With a simple dashboard interface and robust policy enforcement, the platform is particularly suited for regulated industries like:
- Finance
- Healthcare
- Legal services
Why the Latest Chapter in AI Research is All About Security
The rise of Confident Security reflects a broader enterprise reality:
AI adoption is outpacing AI governance.
While companies quickly adopt generative AI tools like ChatGPT, Claude, and Gemini across customer support, HR, and engineering, security teams are struggling to keep up.
Challenges with Traditional Security Platforms:
- Unable to interpret or block LLM prompts
- Vulnerable to:
- Data poisoning – corrupting AI model training data
- Prompt injection – manipulating model behavior with crafted input
- Data leakage – internal data unintentionally shared with public models
- Unauthorized use – “Shadow IT” via file-sharing and third-party AI tools
According to Gartner, by 2026:
Over 40% of enterprises will have teams and budgets for AI trust, risk, and security management (AI TRiSM).
Confident Security plans to be at the forefront of this shift.

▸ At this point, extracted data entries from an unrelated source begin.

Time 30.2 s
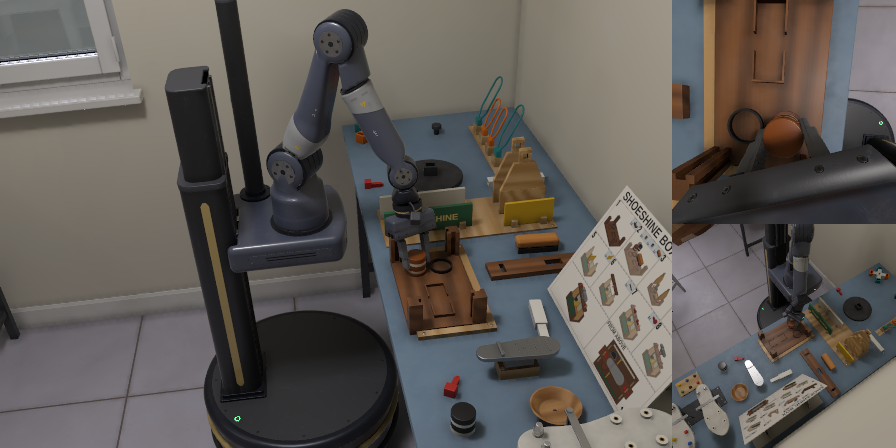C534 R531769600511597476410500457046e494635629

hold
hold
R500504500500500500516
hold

Early Traction and Use Cases
Despite its recent debut, Confident Security is already:
- Beta testing with several Fortune 500 companies
- Engaged with prominent government contractors
Notable Use Cases:
- Financial Services Firm
- Goal: Prevent client data from being shared with third-party LLMs
- Outcome: Real-time prompt scanning, threat blocking, and audit logging
- Internal Knowledge Management
- Employees used AI tools to summarize internal documents
- Confident’s system ensured proprietary data stayed within the organization and wasn’t exposed to external model retraining
These examples illustrate the growing need for dedicated AI monitoring as enterprises scale up generative AI deployments.
Looking Ahead
With its $4.2 million in seed funding, Confident Security plans to:
- Expand its team in:
- Engineering
- Sales
- Security operations
- Accelerate product development
- Onboard more enterprise clients
“We are the stewards creating a security stack for the AI era,” said Powell. “Our goal is to make it safe for every company to innovate with generative AI — without compromising security or regulatory position.”
Long-Term Vision:
Confident Security aspires to become the industry standard for AI security infrastructure, much like:
- Cloudflare for web security
- Okta for identity management
Final Thoughts
With AI becoming a core part of the modern enterprise, the need for purpose-built, AI-native security solutions is more urgent than ever.
Confident Security is stepping into this void with:
- A strong, AI-specific product
- Experienced leadership
- A powerful roster of backers
Coming out of stealth isn’t just a financial milestone—it’s the birth of a new cybersecurity category. One where LLMs, prompts, and inference pipelines are treated as critical assets, fully protected within the enterprise’s security perimeter.
For organizations waiting for the right moment to act, that signal has now arrived.